Do you feel hamstrung by your company’s IT policies? Are the IT tools you have at home more up-to-date than ones you’re forced to use at work? Do you wish you had more control over your IT environment at work? If so, you’re not alone.
A while back in the Wall Street Journal, Nick Wingfield dared to question the totalitarian policies of the average corporate IT department–and boy-oh-boy does he make some good points.
How is it that employees can be trusted to take care of important customers, safeguard expensive equipment and stay within their budgets, but can’t be trusted to use the Web at work, choose their own IT tools, or download programs onto the workplace PCs? Do IT staffers really believe that conscientious, committed employees turn into crazed, malicious hackers when you give them a bit of freedom over their IT environment? Or are the nerds in IT all secret control freaks—the sort of folks who alphabetize their DVD collections and have separate drawers for different-colored socks and put on protective clothing before pounding a nail? Either way, if they had the budget, they’d probably hire hall monitors.

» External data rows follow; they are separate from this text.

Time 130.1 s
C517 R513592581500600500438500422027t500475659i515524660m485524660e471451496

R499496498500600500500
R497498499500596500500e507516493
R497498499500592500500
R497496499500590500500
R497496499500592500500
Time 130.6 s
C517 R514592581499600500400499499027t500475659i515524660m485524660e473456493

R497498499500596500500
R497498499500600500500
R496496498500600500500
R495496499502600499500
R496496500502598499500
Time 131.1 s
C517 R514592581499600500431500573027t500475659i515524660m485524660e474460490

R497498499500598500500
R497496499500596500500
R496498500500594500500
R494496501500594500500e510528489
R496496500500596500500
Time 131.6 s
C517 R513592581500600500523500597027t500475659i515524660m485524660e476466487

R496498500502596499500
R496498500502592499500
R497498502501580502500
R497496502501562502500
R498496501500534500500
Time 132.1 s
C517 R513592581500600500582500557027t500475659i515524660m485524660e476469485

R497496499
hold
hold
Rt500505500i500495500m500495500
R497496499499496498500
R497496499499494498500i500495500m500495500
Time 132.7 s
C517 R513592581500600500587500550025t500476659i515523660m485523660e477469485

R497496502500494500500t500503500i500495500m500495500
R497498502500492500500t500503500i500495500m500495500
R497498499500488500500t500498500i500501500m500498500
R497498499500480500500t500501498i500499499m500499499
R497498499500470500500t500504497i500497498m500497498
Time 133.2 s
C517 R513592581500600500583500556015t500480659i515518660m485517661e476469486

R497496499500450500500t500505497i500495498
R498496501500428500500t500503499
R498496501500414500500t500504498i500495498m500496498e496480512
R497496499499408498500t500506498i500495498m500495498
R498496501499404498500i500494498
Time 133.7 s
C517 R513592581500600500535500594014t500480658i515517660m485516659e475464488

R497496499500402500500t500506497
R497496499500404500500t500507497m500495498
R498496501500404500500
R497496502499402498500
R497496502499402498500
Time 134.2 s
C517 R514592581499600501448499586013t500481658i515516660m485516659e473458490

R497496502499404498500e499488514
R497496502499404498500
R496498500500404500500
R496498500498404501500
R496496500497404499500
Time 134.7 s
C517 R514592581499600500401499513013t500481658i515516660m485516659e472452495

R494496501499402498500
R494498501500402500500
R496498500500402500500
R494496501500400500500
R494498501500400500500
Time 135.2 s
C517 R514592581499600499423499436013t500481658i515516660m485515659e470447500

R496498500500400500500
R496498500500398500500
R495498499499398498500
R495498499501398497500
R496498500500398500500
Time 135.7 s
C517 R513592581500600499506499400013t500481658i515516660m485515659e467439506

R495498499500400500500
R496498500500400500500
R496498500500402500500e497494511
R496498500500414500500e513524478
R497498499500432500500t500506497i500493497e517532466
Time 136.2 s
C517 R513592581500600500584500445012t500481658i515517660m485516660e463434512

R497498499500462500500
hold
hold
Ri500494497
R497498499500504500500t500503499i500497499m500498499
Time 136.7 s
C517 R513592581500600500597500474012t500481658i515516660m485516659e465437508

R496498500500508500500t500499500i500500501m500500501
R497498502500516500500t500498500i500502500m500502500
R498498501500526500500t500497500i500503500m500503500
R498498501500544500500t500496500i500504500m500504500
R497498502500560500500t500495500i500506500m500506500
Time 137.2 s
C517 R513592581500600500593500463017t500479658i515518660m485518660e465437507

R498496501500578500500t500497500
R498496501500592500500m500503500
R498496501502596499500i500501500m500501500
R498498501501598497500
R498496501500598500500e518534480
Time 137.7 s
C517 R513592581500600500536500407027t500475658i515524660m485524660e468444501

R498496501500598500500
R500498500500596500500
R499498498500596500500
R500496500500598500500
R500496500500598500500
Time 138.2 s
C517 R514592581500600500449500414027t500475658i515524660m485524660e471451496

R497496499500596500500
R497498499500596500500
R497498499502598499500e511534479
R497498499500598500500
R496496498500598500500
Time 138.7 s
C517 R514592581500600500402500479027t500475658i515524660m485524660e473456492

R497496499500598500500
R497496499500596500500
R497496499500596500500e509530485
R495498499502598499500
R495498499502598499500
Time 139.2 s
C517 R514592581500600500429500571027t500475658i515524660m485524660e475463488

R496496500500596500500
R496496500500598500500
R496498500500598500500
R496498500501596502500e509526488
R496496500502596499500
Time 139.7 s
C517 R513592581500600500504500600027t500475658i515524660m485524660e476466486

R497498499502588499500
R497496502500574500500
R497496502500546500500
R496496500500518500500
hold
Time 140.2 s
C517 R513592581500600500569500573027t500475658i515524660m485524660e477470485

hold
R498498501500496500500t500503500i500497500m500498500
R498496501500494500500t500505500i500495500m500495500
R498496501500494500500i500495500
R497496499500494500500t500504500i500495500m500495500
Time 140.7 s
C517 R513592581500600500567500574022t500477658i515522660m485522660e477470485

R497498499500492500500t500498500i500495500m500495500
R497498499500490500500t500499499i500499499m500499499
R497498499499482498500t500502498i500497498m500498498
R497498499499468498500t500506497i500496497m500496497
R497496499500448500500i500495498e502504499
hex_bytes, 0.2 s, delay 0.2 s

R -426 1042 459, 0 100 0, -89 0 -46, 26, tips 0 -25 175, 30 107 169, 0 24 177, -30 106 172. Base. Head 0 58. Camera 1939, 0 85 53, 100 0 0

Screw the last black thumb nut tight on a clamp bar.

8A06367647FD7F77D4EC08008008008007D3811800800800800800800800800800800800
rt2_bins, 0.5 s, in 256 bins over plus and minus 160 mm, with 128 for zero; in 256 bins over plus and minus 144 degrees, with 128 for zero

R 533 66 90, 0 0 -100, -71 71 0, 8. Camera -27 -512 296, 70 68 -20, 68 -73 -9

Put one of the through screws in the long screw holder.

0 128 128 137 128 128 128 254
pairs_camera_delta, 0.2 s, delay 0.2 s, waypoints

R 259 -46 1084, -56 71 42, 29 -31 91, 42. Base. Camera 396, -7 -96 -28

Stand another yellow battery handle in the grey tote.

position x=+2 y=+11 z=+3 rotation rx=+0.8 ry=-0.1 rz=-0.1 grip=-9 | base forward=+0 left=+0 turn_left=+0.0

Some IT folks might argue in their defense that standardization helps to keep IT costs down—but so would having only one item on the menu in the corporate canteen. If leading edge IT tools are, as many claim, essential to unleashing human creativity, why would any company force all of its employees to use the same computers, phones and software programs? This makes no more sense than forcing every painter in the world to use the same 24 by 36-inch canvas and No. 8 paint brush, irrespective of the scale and style of the particular painting. Sadly, though, this sort of logic doesn’t cut much ice with bureaucrats, who will always vote for control over freedom—after all, if you actually trusted people to make wise choices, bureaucrats wouldn’t have much to do. Nevertheless, IT professionals need to spend less time trying to enforce technology standards and more time trying to make sure that every employee has access to the world’s best tools.